There were injuries to go around. Things had been said by husband and wife the night before during an argument that was unfortunately witnessed by Josh’s mother Agnes after Randi and Josh’s ten-year-old daughter Brie had been sent up to bed. Randi and Josh had had it out in front of Agnes, and the next morning, a couple of hours after the “incident,” Agnes related the vitriolic exchange to the two investigating officers, Lieutenants Selvera and Leggio — willingly, even eagerly, and in great detail.
Now it was Randi’s turn to give her side, to try to convince the two detectives that in spite of the obvious motive, she could not possibly have done this terrible thing. Her mother-in-law’s allegation was outrageous. She could hardly speak to it. But she calmed herself. A glass of juice had been set before her. She took a drink from the straw.
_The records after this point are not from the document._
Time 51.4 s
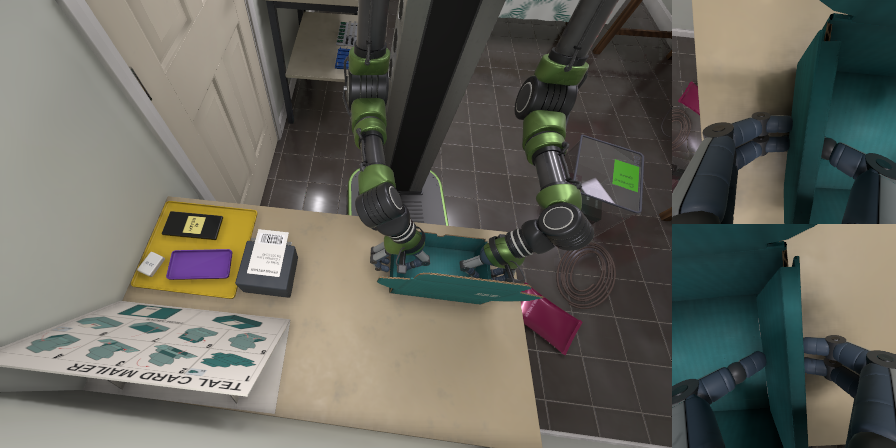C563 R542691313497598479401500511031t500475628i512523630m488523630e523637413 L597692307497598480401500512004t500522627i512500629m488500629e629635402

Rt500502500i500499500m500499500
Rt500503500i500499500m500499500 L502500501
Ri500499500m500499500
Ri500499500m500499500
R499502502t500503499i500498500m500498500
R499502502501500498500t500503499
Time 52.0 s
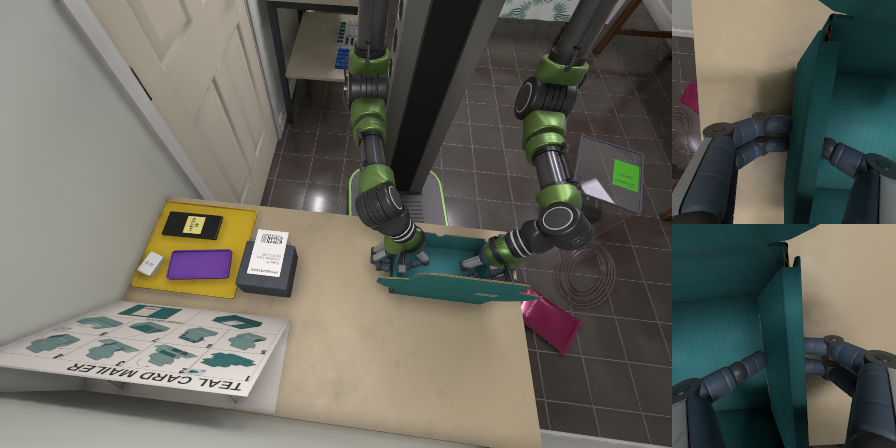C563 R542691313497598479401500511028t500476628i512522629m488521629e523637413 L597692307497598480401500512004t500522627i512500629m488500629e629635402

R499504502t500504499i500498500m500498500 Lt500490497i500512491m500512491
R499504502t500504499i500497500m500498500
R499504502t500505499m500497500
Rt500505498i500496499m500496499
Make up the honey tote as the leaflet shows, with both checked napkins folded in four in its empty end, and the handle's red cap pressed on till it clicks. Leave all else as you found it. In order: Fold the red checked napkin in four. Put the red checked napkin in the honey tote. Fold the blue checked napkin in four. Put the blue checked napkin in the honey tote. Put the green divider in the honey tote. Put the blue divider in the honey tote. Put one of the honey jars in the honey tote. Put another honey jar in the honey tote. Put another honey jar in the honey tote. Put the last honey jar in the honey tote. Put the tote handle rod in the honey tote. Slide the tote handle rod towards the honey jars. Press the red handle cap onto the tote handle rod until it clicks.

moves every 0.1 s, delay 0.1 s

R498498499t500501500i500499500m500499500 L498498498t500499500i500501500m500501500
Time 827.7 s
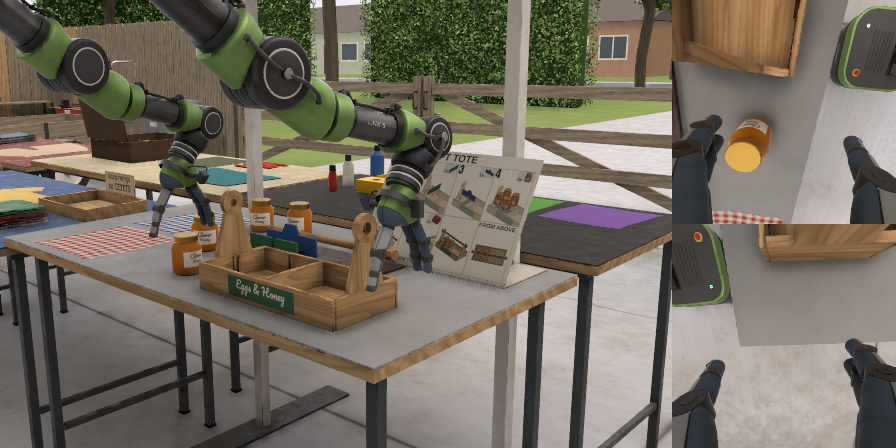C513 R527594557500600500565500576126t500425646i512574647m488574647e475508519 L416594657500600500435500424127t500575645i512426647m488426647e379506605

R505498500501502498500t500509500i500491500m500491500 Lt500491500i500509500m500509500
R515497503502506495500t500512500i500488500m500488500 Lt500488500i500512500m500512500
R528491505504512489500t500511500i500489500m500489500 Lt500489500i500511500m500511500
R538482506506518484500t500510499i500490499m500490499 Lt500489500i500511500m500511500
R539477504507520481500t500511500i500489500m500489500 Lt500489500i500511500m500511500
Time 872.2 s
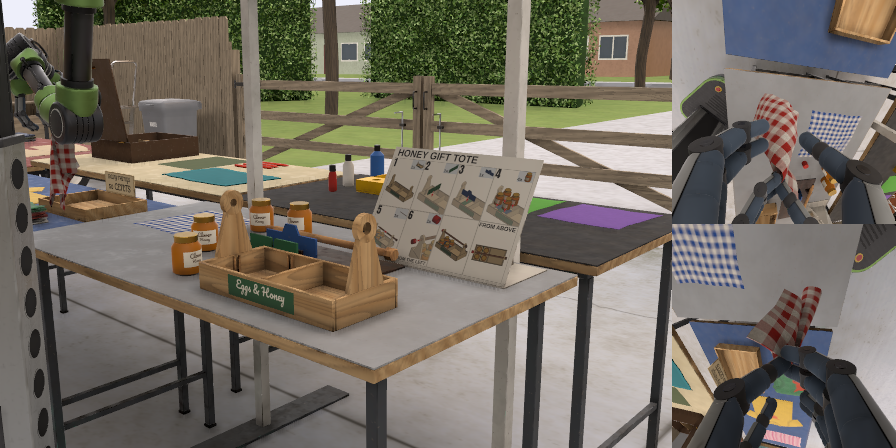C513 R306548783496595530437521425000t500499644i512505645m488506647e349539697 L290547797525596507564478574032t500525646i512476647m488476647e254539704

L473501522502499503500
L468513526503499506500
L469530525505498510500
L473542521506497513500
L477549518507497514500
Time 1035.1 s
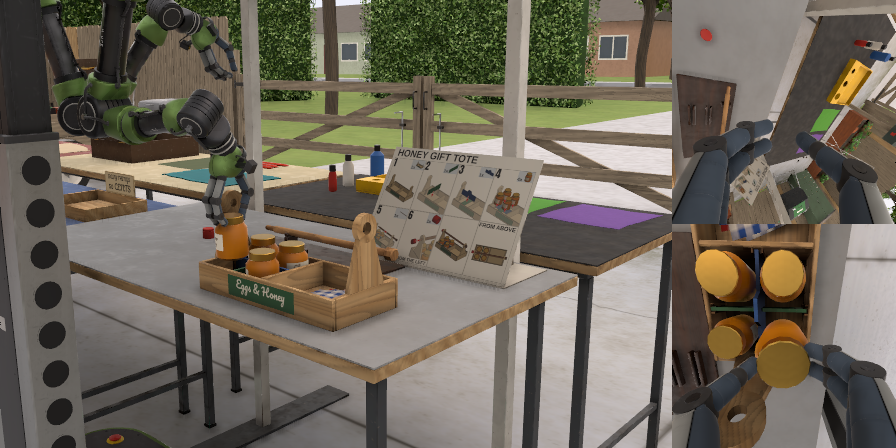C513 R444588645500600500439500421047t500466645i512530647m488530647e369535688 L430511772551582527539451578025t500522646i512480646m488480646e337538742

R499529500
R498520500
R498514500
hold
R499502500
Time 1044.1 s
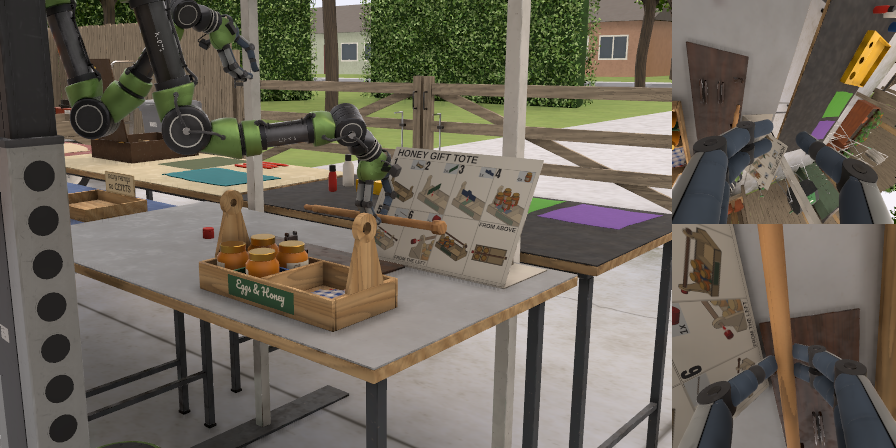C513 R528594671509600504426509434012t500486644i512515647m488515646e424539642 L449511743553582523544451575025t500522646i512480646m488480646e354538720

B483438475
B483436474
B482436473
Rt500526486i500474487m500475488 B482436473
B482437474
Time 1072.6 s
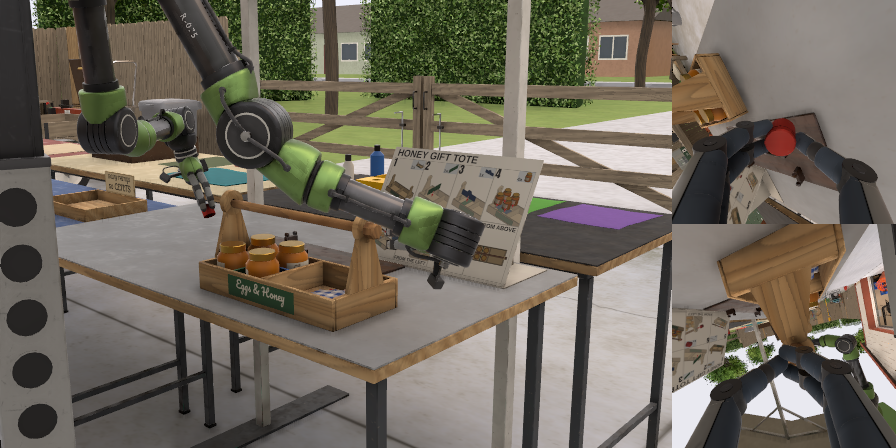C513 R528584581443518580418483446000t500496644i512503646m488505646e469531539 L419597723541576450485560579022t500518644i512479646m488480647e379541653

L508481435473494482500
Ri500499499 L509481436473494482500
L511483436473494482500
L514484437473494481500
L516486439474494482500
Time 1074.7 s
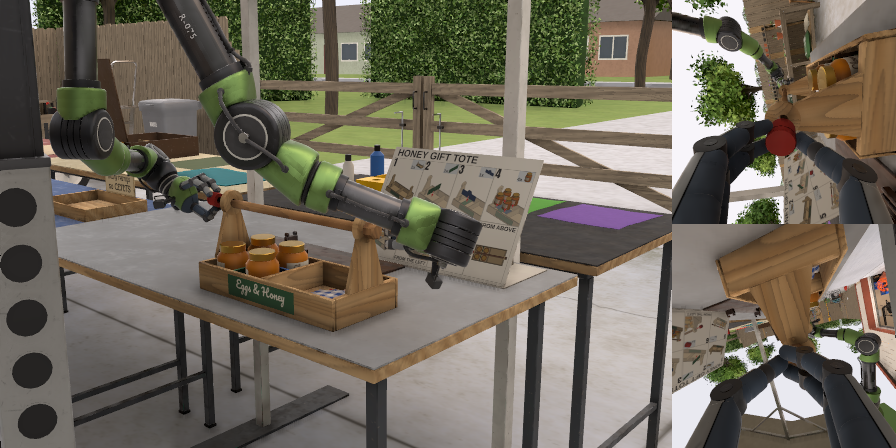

Randi was well aware that she didn’t have to say anything if she didn’t want to. But she wanted to talk. Randi knew that once she was charged, she could have an attorney at her side advising her as to what she should say and what she shouldn’t so that she wouldn’t dig herself a deeper hole than the one she was already in, but she didn’t care. There was a small chance that by simply telling the truth about what happened, here at this early stage, she might be thoroughly exonerated in the minds of the suspicious officers. In the meantime, the cause of her husband’s combustion was still being investigated. Circumstantially, she was the culpable agent. But there was still this: a total absence of any evidence showing how the fire had been ignited.
The pretty female officer sitting across the table from her, Lieutenant Selvera, was patient. Her voice had a slow, soothing cadence. “Take your time,” she said. “Tell us everything that happened last night and everything that happened this morning leading up to the incident.”
The shovel-nosed young male detective leaning against the dingy cinderblock wall nearest the door agreed with a nod.
“Why do I have to talk about what happened last night? Haven’t you heard it all from Agnes? She was right there when the fireworks went off.”